Au premier étage, des Parisiennes de tous âges (certaines avec leur maman venues - les veinardes - signer le chèque) s'affairaient autour d'une petite dizaine de présentoirs classés par taille.
- Je pense qu'il vous faudrait la taille au-dessus, si ça vous serre…
- Un 42 ? Aaaah, mais vous n'y pensez pas ! a rétorqué la quinquagénaire perchée sur ses espadrilles à talons en satin vert enrubannée d'un une-pièce sans bretelles. Et d'essayer dans la foulée le "petit" paréo qui cachait son ventre comprimé.
- C'est pâââââs mal comme çâââââ. Non ?
Après une seconde queue de 15 minutes, celle-ci pour l'essayage, une vendeuse souriante m'a fait rentrer dans une cabine.
- Vous êtes deux, m'a-t-elle précisé diplomatiquement.
La dernière fois, on était 3, ai-je pensé, donc c'était plutôt une bonne nouvelle.
J'ai donc partagé mon intimité avec plusieurs clientes, visiblement convaincues que les réductions sur les maillots justifiaient - au moins en partie - cet exhibitionnisme forcé. Mais pas au point de dire "bonjour" à la nouvelle arrivante !
J'ai essayé dix maillots. 5 en 40. 5 en 42.
La vendeuse - étonnamment calme et disponible en ce jour fourmillant - m'a conseillée, ne négligeant pas au passage les compliments.
- Qu'est-ce qu'ils vous vont bien, m'a lancé une fille aux seins nus, qui essayait hors cabine son 15ème soutien-gorge.
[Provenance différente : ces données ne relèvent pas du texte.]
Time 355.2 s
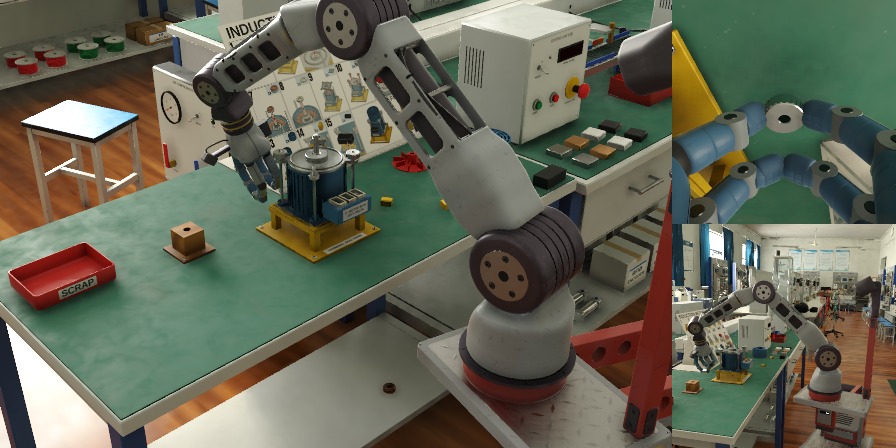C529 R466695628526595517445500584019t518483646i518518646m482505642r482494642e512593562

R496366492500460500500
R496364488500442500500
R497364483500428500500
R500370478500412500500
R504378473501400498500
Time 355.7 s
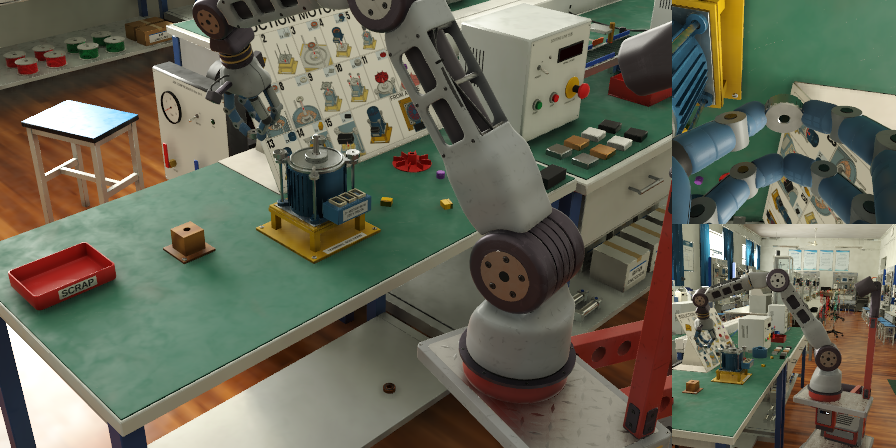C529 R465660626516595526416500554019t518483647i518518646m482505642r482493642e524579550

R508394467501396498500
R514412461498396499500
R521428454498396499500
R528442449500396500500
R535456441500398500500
- Vous devriez prendre les deux, a conseillé une autre.
Je suis donc ressortie avec 4 maillots en main. Deux à ma taille dont le modèle ne me convainquait pas tout à fait, et deux autres dont j'adorais la coupe mais qui étaient un peu justes. Comment choisir, alors ?
Accessoirement, j'ai demandé à une vendeuse combien 40% de réduction sur 235 euros faisait au final ?
- Entre 150 et 158 euros.
J'ai - vieux réflexe de quadragénaire - converti la somme en francs. 1000 francs, pour un maillot qui tout bien considéré ne m'avait pas valu de coup de cœur…
Je suis repartie les mains vides. Quasi honteuse devant le portier muet de ne pas sortir comme tout le monde avec mon petit sac en papier blanc marqué ERES. Mais si fière, au fond, de ne pas avoir cédé aux sirènes du consumérisme branché !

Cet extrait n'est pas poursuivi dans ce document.